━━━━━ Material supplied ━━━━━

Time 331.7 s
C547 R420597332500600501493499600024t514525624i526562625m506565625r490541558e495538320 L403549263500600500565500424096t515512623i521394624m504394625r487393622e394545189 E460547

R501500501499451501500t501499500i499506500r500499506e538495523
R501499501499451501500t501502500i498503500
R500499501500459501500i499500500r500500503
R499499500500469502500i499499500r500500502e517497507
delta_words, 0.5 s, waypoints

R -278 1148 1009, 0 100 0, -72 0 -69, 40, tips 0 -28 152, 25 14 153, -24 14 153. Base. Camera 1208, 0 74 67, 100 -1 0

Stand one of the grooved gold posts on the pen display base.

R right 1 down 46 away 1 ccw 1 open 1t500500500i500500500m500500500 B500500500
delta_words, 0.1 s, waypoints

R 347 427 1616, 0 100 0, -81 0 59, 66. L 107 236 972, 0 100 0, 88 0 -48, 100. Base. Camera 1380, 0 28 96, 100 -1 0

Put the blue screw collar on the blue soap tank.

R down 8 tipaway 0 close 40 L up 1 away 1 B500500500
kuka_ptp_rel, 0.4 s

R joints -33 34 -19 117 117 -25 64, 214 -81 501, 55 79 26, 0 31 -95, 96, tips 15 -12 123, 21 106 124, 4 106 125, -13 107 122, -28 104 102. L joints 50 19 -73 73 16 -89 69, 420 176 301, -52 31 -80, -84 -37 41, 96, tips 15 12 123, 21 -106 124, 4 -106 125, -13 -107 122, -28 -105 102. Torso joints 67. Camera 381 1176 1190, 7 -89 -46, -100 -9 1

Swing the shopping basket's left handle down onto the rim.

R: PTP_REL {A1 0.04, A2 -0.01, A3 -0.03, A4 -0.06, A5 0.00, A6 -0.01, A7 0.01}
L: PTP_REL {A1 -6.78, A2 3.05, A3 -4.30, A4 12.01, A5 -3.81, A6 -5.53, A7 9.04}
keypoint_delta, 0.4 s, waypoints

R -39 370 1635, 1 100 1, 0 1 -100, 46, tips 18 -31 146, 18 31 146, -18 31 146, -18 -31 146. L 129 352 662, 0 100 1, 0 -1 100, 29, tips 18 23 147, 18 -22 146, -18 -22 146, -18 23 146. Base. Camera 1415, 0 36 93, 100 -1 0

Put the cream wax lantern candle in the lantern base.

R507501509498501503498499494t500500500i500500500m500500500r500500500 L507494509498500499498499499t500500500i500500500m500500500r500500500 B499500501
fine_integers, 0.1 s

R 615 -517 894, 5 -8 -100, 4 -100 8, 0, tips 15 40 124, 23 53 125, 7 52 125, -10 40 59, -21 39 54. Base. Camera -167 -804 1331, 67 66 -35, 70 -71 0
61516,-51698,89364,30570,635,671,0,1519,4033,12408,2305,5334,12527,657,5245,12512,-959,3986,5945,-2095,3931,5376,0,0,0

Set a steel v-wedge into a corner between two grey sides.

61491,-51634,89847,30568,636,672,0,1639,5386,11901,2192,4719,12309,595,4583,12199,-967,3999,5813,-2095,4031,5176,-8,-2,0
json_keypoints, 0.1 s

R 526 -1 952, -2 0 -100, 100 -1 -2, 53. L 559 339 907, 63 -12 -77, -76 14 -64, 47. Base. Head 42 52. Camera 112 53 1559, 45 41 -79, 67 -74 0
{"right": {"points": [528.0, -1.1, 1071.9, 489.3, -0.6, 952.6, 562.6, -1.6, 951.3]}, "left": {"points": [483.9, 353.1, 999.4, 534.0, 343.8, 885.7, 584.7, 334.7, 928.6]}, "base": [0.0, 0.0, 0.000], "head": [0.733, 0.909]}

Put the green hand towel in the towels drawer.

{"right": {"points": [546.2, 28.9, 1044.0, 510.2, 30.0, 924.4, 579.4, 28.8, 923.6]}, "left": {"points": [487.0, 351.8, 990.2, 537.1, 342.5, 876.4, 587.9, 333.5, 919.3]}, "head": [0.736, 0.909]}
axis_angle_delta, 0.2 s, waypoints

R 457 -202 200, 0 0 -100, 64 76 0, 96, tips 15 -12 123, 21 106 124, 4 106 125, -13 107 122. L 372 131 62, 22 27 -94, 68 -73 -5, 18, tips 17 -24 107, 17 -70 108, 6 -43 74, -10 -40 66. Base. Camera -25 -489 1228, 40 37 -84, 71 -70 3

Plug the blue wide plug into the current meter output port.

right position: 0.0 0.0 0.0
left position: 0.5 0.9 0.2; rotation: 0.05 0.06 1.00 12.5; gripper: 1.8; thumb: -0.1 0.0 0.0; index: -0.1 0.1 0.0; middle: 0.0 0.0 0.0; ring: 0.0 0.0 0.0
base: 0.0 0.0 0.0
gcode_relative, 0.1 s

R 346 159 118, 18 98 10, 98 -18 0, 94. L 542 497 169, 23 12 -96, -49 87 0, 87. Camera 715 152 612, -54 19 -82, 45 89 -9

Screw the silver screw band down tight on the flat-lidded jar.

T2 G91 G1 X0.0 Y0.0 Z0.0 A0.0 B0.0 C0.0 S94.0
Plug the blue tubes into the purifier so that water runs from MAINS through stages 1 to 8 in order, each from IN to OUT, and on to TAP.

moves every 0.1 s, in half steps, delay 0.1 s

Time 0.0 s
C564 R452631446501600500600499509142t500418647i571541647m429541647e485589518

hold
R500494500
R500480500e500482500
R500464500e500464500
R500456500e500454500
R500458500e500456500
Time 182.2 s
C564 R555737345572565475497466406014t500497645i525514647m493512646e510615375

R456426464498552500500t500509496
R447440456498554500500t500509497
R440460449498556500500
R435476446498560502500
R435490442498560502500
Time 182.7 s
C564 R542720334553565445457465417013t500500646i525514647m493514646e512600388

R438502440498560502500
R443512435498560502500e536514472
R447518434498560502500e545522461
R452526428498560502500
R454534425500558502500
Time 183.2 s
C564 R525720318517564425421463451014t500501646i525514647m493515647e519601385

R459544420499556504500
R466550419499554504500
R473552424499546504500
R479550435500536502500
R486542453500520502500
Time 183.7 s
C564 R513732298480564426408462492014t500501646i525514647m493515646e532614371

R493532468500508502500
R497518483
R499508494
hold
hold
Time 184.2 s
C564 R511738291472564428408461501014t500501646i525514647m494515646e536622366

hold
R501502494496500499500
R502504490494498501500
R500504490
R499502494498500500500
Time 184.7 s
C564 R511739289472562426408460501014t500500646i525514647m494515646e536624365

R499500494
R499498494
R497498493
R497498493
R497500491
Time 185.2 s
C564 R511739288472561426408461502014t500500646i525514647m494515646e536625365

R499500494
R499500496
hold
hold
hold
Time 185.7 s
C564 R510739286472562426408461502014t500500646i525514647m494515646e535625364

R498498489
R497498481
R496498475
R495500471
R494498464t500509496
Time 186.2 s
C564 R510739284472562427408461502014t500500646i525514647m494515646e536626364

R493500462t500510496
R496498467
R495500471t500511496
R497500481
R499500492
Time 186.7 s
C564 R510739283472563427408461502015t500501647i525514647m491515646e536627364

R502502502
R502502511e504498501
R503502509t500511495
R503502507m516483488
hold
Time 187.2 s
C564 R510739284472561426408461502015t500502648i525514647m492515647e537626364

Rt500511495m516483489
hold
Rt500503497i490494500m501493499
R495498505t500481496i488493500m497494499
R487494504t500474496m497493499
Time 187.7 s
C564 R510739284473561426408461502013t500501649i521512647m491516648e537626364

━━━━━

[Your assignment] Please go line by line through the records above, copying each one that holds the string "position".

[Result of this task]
right position: 0.0 0.0 0.0
left position: 0.5 0.9 0.2; rotation: 0.05 0.06 1.00 12.5; gripper: 1.8; thumb: -0.1 0.0 0.0; index: -0.1 0.1 0.0; middle: 0.0 0.0 0.0; ring: 0.0 0.0 0.0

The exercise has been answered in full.